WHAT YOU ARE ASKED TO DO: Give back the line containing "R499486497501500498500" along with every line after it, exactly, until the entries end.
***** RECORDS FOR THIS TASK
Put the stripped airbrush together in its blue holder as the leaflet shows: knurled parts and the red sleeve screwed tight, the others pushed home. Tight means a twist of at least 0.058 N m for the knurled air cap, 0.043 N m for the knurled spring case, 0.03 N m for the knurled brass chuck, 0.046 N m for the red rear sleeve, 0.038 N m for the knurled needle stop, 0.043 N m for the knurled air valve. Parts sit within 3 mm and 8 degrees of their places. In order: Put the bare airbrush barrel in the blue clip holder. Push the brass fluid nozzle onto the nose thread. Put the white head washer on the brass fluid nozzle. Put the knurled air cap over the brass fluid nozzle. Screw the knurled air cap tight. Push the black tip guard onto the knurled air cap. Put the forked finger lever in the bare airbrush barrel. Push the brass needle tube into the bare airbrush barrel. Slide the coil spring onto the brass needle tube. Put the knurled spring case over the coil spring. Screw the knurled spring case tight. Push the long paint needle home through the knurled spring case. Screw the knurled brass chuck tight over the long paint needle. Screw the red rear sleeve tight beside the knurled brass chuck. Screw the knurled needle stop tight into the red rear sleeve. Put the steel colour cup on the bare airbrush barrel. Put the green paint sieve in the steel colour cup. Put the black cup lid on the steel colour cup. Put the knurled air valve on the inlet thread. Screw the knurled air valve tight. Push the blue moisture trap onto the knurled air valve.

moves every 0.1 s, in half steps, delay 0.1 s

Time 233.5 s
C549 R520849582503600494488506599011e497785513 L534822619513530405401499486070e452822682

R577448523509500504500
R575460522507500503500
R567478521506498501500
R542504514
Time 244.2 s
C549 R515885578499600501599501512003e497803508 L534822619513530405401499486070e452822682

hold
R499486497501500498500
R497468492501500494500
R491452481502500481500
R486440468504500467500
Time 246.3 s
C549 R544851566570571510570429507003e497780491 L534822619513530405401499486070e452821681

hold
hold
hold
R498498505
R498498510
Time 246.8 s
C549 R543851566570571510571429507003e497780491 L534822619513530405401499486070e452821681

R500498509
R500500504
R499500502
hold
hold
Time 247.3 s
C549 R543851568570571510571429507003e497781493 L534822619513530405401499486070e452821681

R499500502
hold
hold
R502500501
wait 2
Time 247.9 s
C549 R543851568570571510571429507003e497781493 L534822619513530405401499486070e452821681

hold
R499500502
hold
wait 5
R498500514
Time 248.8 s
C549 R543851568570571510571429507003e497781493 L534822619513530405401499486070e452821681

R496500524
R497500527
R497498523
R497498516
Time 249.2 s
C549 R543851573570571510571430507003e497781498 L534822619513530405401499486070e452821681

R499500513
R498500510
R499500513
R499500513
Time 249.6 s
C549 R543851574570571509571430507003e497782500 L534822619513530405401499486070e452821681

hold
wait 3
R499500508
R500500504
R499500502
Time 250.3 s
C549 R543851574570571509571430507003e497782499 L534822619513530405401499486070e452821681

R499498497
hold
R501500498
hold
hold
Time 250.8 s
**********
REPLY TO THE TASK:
R499486497501500498500
R497468492501500494500
R491452481502500481500
R486440468504500467500
Time 246.3 s
C549 R544851566570571510570429507003e497780491 L534822619513530405401499486070e452821681

hold
hold
hold
R498498505
R498498510
Time 246.8 s
C549 R543851566570571510571429507003e497780491 L534822619513530405401499486070e452821681

R500498509
R500500504
R499500502
hold
hold
Time 247.3 s
C549 R543851568570571510571429507003e497781493 L534822619513530405401499486070e452821681

R499500502
hold
hold
R502500501
wait 2
Time 247.9 s
C549 R543851568570571510571429507003e497781493 L534822619513530405401499486070e452821681

hold
R499500502
hold
wait 5
R498500514
Time 248.8 s
C549 R543851568570571510571429507003e497781493 L534822619513530405401499486070e452821681

R496500524
R497500527
R497498523
R497498516
Time 249.2 s
C549 R543851573570571510571430507003e497781498 L534822619513530405401499486070e452821681

R499500513
R498500510
R499500513
R499500513
Time 249.6 s
C549 R543851574570571509571430507003e497782500 L534822619513530405401499486070e452821681

hold
wait 3
R499500508
R500500504
R499500502
Time 250.3 s
C549 R543851574570571509571430507003e497782499 L534822619513530405401499486070e452821681

R499498497
hold
R501500498
hold
hold
Time 250.8 s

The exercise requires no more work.